Public Service Commission Chair Prof Margaret Kobia, admitted that indeed some parastatals are operating without the crucial leadership pending implementation of the reforms. According to Kobia, delays in restructuring has been occasioned by two pending bills - Government Owned Entities Bill 2014 (GOE) and the National Sovereign Wealth Fund Bill 2014—that must be passed by parliament.

Kobia revealed that The Office of the President (OP) is planning to appoint interim CEOs and boards of directors for affected corporations to take over as they await the passage of the bill. “Some of them do not have directors, CEOs or proper boards. But this has been occasioned by the two pending bills...I cannot tell how long it will take before they are passed to law since the National Assembly is currently on recess,” she said. The PSC chair said the two bills were submitted to the Commission for Implementation of the Constitution for public participation before they are debated in parliament.

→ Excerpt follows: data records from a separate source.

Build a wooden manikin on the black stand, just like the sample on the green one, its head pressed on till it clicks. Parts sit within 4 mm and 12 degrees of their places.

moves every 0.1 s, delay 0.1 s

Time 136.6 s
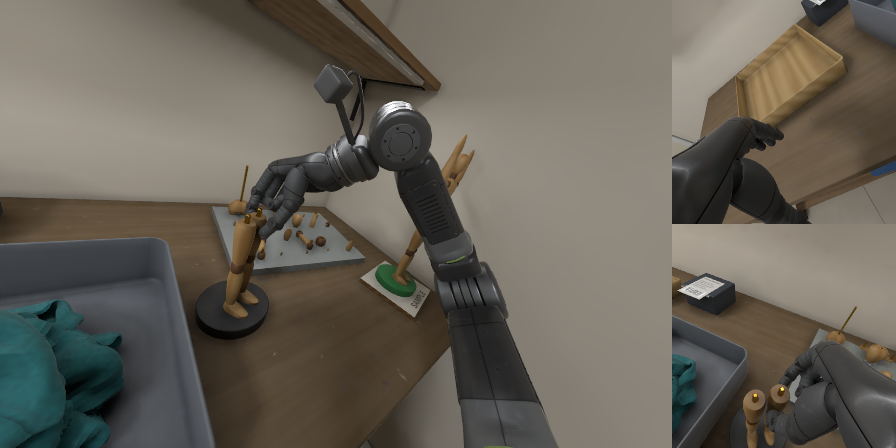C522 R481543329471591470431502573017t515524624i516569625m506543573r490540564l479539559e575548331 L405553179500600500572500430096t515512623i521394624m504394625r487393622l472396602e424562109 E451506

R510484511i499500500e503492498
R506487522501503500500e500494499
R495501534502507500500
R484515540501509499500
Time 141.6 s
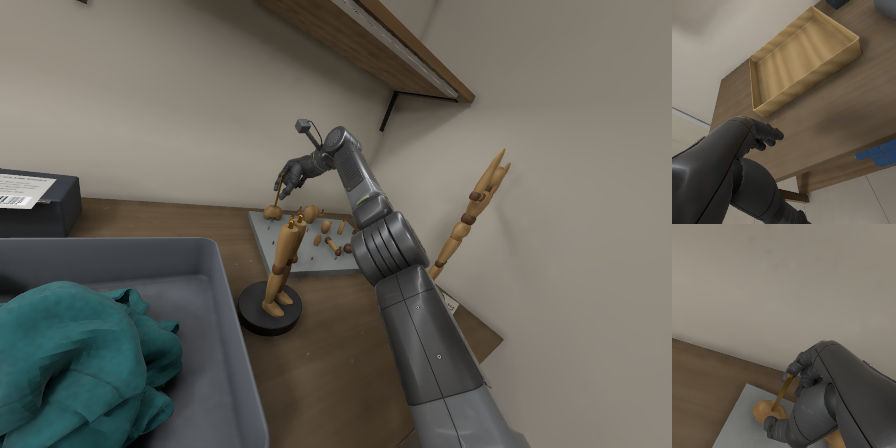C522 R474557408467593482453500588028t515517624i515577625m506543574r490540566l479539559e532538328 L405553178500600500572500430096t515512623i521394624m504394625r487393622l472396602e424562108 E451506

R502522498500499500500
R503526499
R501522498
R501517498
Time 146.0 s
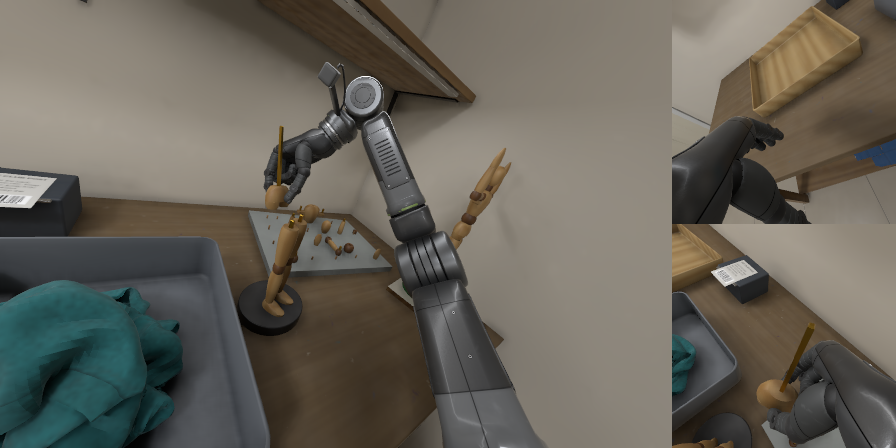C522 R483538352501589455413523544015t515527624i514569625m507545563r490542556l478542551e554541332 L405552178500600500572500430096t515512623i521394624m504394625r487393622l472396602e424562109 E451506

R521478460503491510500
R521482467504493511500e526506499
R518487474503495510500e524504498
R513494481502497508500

Such entities have, for several years, been regarded as cash cows and reward mechanisms for political cronies by top government officials. While appointing 26 parastatal heads last year, President Uhuru Kenyatta picked 15 politicians who lost in the March 4, General Election.

It will be remembered that efforts to merge KWS, KFS and Nyayo Tea Zones, aborted after conservationists opposed the idea and threatened to withdraw funds.
“There is a lot of opposition from World Bank, Treasury and Parliament on the idea of merging the three entities,” a source who works with one of the parastatals said.
A Presidential Task Force on Parastatal Reforms chaired by Mr Abdikadir Mohammed— the Government’s constitutional and legal affairs advisor— and Mr Isaac Awuondo, the group managing director at Commercial Bank of Africa, had proposed merging of 28 parastatals and the dissolving of another 42.

The politics

Another 21 will be dropped from the list of State Corporation’s altogether while 22 will have their functions transferred to other institutions including counties to reduce the numbers from the current 262 to 187. Parastatals will also be split into commercial state corporations, executive agencies with strategic functions, and independent regulatory agencies.

Research institutions, public universities, tertiary education and training institutes will also be classified as Government Owned Entities. Kenya Agricultural Research Institute (Kari), Coffee Research Foundation, Tea Research Foundation and the Kenya Sugar Research Foundation (Kesref) have already been merged.

Kenya Agricultural and Livestock Research Organisation (Karlo) now oversees the operations of the then three independent entities and has a board of directors. The GOE Bill is meant to ensure parastatals adopt a more efficient structure, by either merging or doing away with some to promote efficiency.

It also provides a unified and comprehensive framework for the establishment of government owned entities; to provide for their classification, management and governance. The National Sovereign Wealth Fund Bill on the other hand changes how Government manages its shareholding in listed companies.